In this issue of Radiology, Lee and Chatterjee et al (9) compare the performance, interobserver agreement, and interpretation time of prostate multiparametric MRI (mpMRI) and hybrid multidimensional MRI (HM-MRI) in diagnosing clinically significant prostate cancer. HM-MRI is a quantitative MRI method that provides tissue percentage estimates based on MRI data by exploiting the interdependence of measured ADC and T2 values (10). HM-MRI data evaluation uses a compartmental prostate tissue model to measure volume fractions of the lumen, epithelium, and stroma of the prostate tissue, as well as the ADC. T2 values are associated with each volume fraction. In this retrospective study with 61 patients who underwent mpMRI and HM-MRI with subsequent prostatectomy or targeted biopsy, four readers with varying experience (1–20 years) evaluated the two MRI techniques to detect prostate cancer lesions, with a 4-week washout period. Patient-level analysis revealed higher or similar area under the receiver operating characteristic curve for HM-MRI compared with mpMRI in three of four readers, and improvement was reported for the least experienced reader (0.64 vs 0.46). While HM-MRI had lower or similar sensitivity for all readers, the specificity of HM-MRI was higher in three of the readers when compared with mpMRI. Additionally, HM-MRI had higher interobserver agreement than mpMRI (Cronbach alpha, 0.88 vs 0.26) and evaluation time for HM-MRI was lower compared with that for mpMRI (73 vs 254 seconds).
Information about tissue composition obtained from prostate MRI not only enables detection of cancer-suspicious foci, but it can also assist prediction of prostate cancer aggressiveness. Traditionally, ADC values have been reported to negatively correlate with tumor Gleason scores; however, their variation and error rate limit their routine use (7). HM-MRI uses quantitative signal features from two pulse sequences and aims to predict lumen, epithelium, and stroma compositions of the prostate tissue. These tissue features are also used to detect and categorize prostate cancers during histopathologic evaluations. Therefore, HM-MRI has a good potential to predict prostate tissue composition in a quantitative fashion.
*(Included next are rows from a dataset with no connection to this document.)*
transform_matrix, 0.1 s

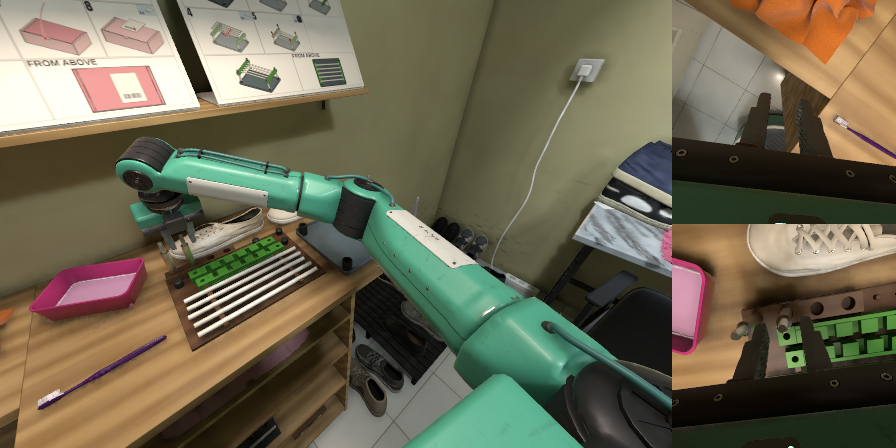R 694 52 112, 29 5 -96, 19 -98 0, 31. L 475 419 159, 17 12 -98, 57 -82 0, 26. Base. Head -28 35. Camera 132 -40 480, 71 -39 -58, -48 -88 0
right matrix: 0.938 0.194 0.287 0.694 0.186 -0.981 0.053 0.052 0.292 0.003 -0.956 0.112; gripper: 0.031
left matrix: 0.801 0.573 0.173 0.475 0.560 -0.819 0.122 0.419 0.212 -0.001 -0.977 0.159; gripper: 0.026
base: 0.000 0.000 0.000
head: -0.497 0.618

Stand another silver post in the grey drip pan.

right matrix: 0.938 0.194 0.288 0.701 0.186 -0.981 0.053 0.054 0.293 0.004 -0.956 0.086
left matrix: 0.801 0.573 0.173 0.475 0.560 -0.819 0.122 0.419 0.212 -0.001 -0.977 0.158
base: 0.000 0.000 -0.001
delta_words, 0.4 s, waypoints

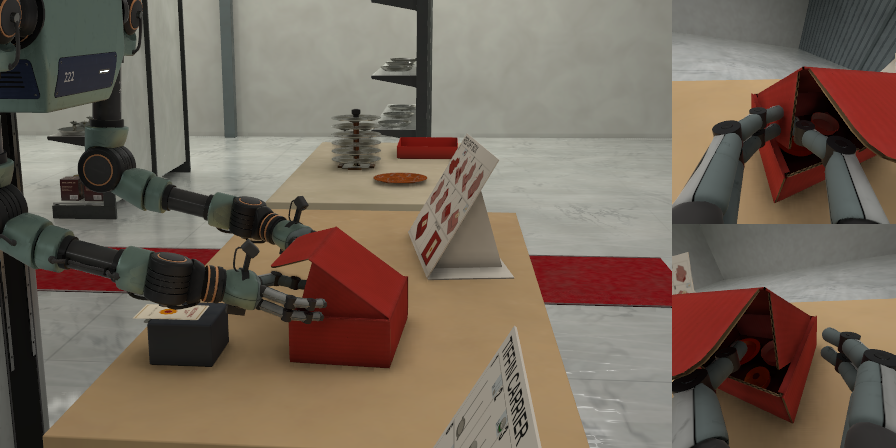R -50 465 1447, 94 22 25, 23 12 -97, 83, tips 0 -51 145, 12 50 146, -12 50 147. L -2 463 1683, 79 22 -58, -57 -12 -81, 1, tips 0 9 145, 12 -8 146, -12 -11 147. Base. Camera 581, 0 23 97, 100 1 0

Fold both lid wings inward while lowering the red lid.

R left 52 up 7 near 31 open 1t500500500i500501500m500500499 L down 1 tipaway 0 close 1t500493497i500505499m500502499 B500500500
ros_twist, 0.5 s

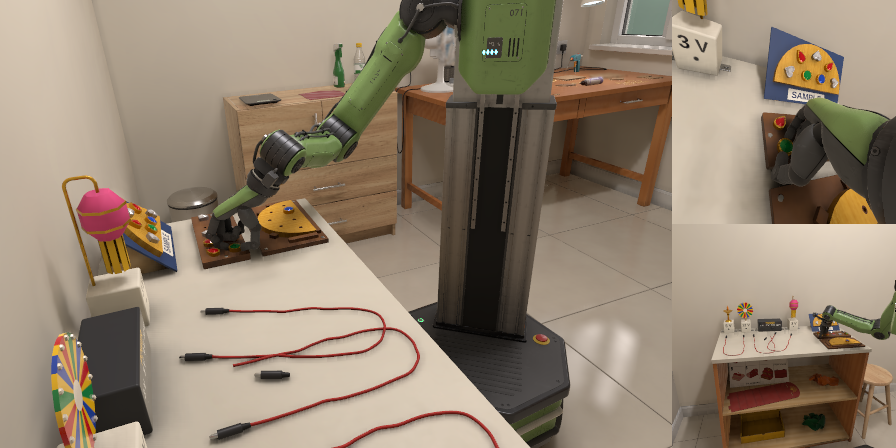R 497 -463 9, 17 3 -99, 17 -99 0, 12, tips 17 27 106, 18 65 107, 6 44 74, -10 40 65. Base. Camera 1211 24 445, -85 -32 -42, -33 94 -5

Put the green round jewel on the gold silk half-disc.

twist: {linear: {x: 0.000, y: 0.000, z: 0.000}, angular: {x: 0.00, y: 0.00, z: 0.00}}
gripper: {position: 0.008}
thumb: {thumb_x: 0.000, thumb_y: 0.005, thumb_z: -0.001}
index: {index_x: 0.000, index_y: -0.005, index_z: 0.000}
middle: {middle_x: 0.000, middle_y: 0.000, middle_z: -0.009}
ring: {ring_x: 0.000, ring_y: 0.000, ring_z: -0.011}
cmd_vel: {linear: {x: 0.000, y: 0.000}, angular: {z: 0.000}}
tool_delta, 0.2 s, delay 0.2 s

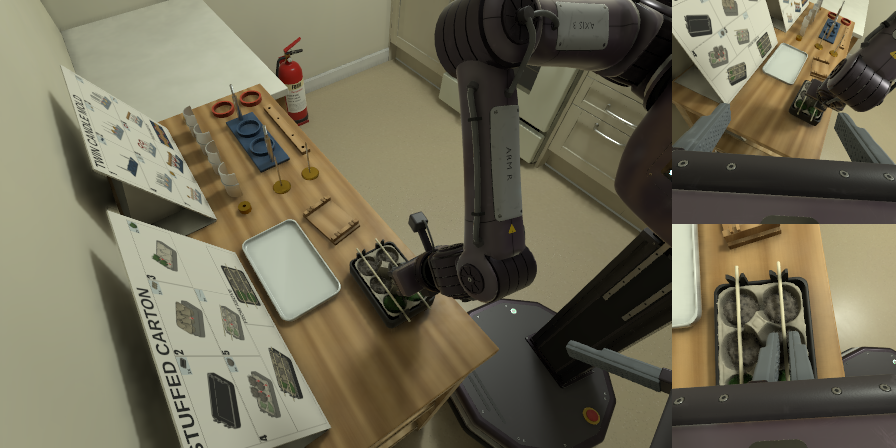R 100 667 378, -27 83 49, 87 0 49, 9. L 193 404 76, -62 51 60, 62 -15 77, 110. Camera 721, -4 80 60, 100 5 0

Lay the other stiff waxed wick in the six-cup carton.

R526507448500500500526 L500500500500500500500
Cancer detection and interobserver agreement results of their retrospective study are quite promising in using a quantitative MRI method for prostate cancer diagnosis.
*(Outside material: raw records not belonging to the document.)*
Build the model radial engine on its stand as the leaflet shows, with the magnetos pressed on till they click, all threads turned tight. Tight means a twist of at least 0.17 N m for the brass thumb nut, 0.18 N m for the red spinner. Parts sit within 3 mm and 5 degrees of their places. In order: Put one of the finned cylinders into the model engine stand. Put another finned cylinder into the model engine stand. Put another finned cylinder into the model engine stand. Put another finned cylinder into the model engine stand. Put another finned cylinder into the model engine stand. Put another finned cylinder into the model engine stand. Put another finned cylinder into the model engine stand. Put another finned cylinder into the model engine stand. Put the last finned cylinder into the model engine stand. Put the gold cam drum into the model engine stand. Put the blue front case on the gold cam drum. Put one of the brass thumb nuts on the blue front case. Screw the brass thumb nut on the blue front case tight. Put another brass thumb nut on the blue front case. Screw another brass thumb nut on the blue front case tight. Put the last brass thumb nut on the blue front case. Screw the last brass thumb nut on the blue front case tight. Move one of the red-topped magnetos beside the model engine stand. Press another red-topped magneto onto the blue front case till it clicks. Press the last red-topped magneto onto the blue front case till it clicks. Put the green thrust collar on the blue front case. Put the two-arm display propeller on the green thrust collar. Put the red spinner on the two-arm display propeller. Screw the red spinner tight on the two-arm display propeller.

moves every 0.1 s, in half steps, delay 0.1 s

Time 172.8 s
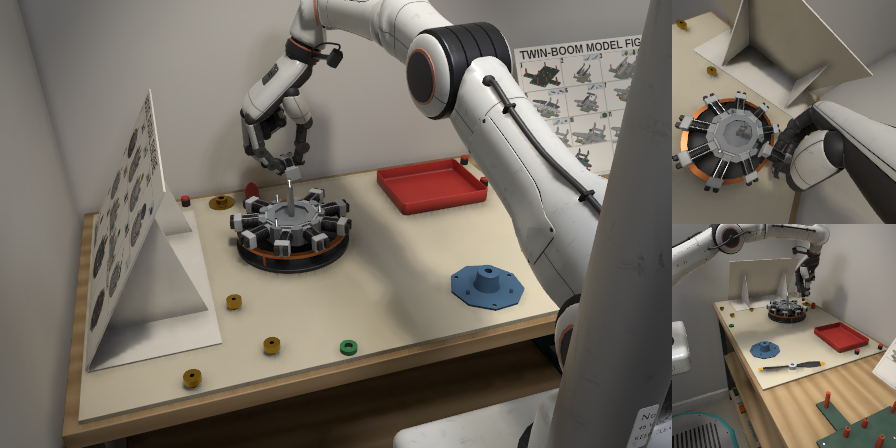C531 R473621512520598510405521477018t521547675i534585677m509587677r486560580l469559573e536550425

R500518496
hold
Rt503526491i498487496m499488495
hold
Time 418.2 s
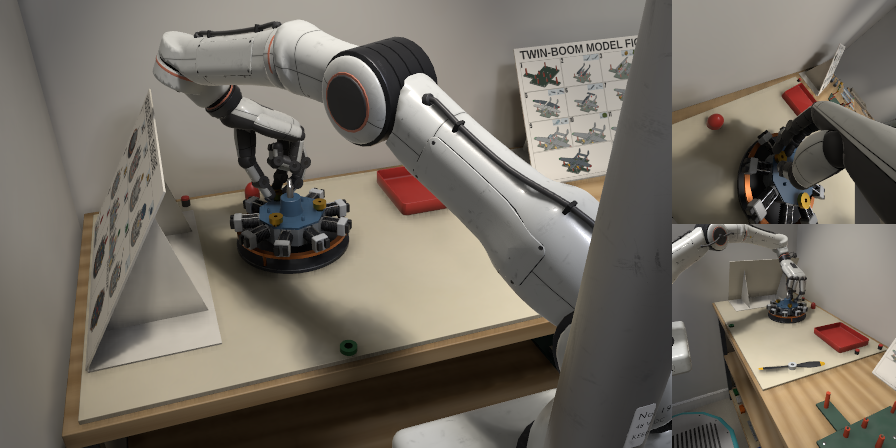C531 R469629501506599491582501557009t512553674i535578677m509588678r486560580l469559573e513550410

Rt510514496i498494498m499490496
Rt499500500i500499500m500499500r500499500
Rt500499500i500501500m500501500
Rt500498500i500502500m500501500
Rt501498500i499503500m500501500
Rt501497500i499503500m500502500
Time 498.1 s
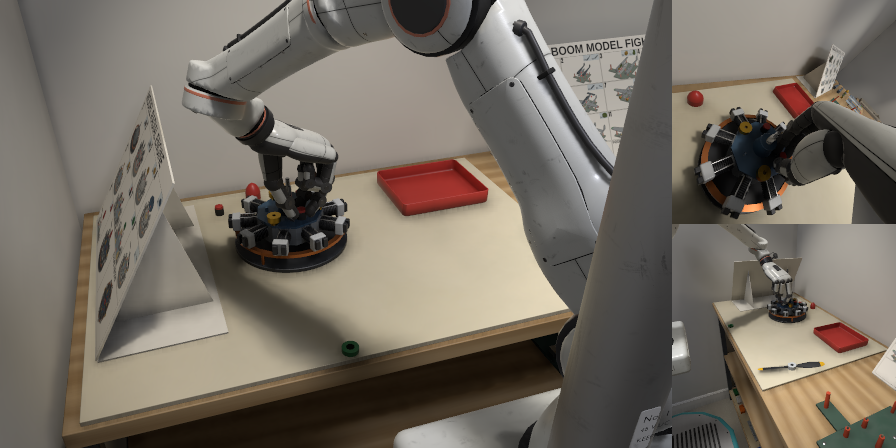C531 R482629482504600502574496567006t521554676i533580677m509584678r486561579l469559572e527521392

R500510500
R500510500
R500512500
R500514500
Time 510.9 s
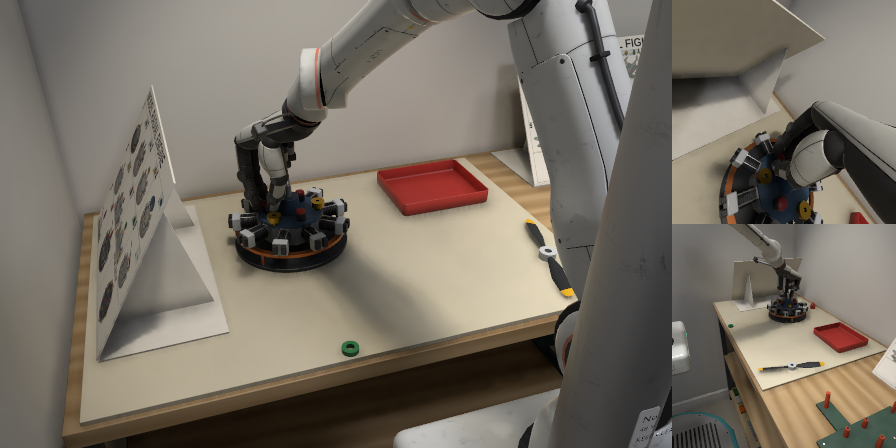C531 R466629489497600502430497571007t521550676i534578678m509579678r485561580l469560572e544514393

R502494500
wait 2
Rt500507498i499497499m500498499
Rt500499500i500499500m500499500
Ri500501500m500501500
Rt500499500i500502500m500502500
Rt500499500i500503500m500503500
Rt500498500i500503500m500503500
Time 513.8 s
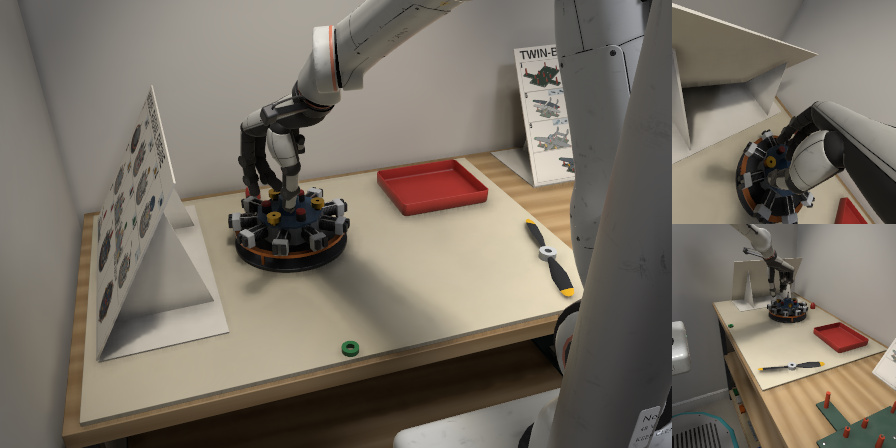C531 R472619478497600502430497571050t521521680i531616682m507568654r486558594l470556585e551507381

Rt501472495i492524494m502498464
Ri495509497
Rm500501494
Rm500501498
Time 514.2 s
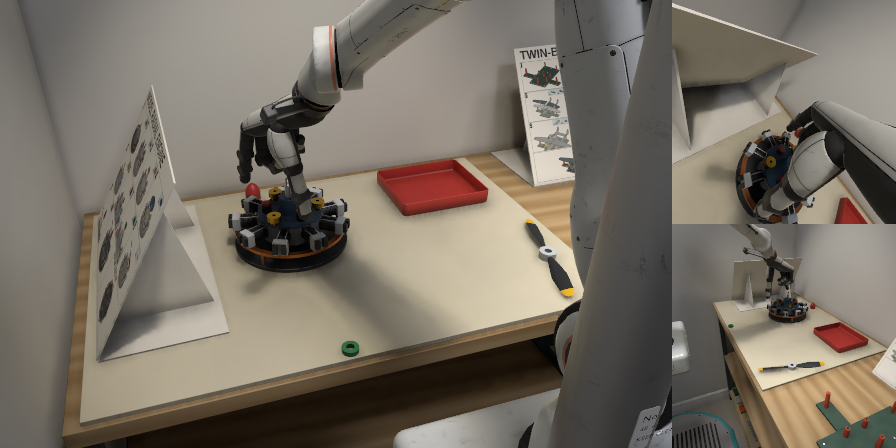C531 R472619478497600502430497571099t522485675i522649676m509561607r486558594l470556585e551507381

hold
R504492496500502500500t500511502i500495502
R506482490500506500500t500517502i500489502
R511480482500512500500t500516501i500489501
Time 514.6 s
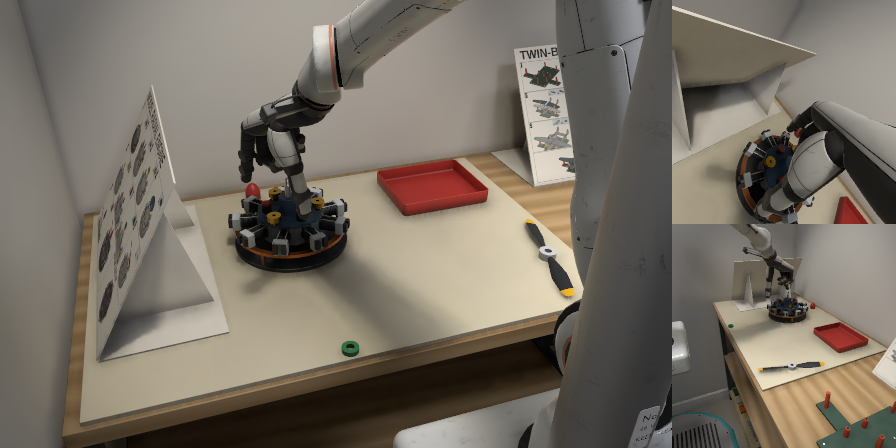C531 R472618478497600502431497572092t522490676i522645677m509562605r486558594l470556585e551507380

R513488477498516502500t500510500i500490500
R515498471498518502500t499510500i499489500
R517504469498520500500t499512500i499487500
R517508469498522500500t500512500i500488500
The study by Lee and Chatterjee et al (9) has some limitations. It is a retrospective study with a relatively small sample size, which does not allow detailed analyses such as zonal lesion detection performance. The study sample does not include a true-negative control group, and the readers are from the same institution where the imaging research was conducted, which might result in an inevitable recall bias.
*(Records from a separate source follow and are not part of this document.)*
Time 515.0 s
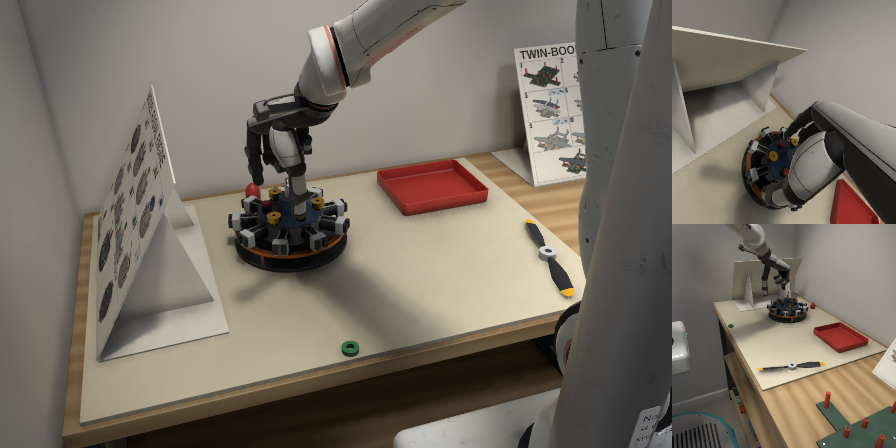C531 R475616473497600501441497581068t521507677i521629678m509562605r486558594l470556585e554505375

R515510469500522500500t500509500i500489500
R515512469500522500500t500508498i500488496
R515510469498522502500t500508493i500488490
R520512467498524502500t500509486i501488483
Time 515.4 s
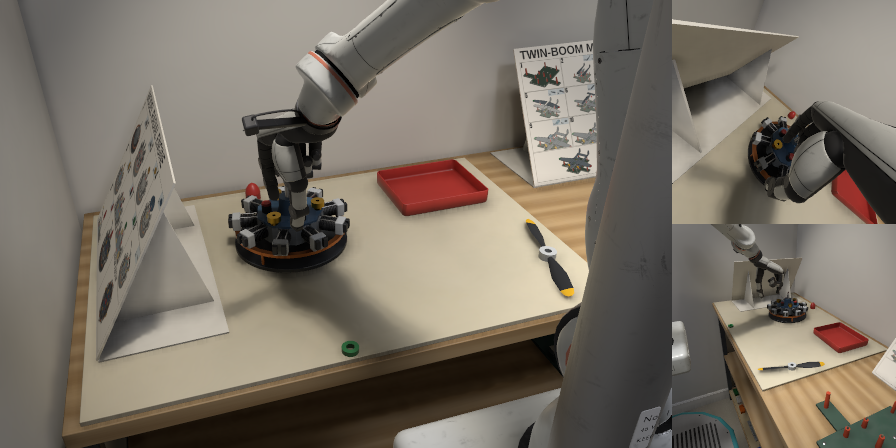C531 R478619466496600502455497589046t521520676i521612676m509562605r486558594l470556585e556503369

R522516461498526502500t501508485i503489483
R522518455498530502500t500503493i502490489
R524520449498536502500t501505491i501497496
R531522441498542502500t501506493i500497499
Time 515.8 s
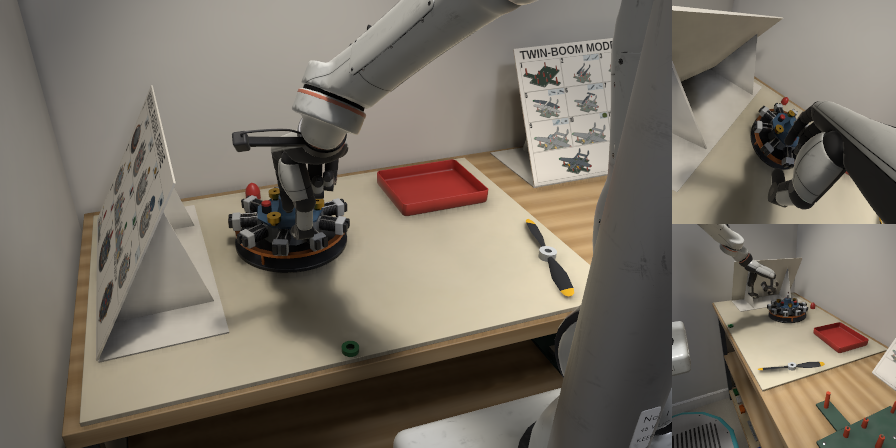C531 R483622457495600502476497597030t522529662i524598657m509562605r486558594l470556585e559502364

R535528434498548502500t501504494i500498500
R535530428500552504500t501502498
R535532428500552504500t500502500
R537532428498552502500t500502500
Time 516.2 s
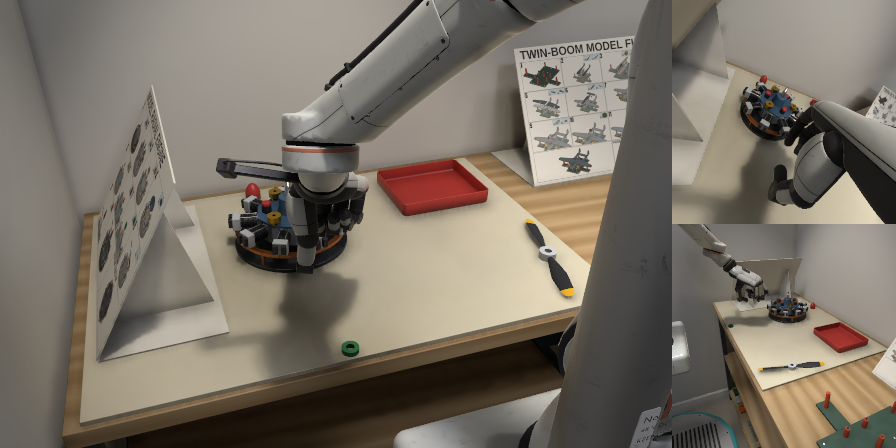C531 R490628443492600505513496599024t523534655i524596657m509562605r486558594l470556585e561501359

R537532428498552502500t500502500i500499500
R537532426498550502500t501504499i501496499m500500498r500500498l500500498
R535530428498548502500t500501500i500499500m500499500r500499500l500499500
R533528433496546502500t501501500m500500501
In summary, quantitative prostate MRI methods have an important potential to enable objective, consistent performance for lesion detection and characterization tasks during radiology readouts. Lee and Chatterjee et al report promising diagnostic performance metrics and interreader agreement for HM-MRI in comparison with mpMRI. The HM-MRI pulse sequence can further assist the current efforts for optimizing prostate MRI acquisition and interpretation. Like every other new imaging technique, HM-MRI needs further evaluation in prospective multicenter studies that include scanners from multiple vendors.
Footnotes
Disclosures of conflicts of interest: B.T. Cooperative research and development agreements with NVIDIA and Philips; royalties from the National Institutes of Health; patents in the field of artificial intelligence.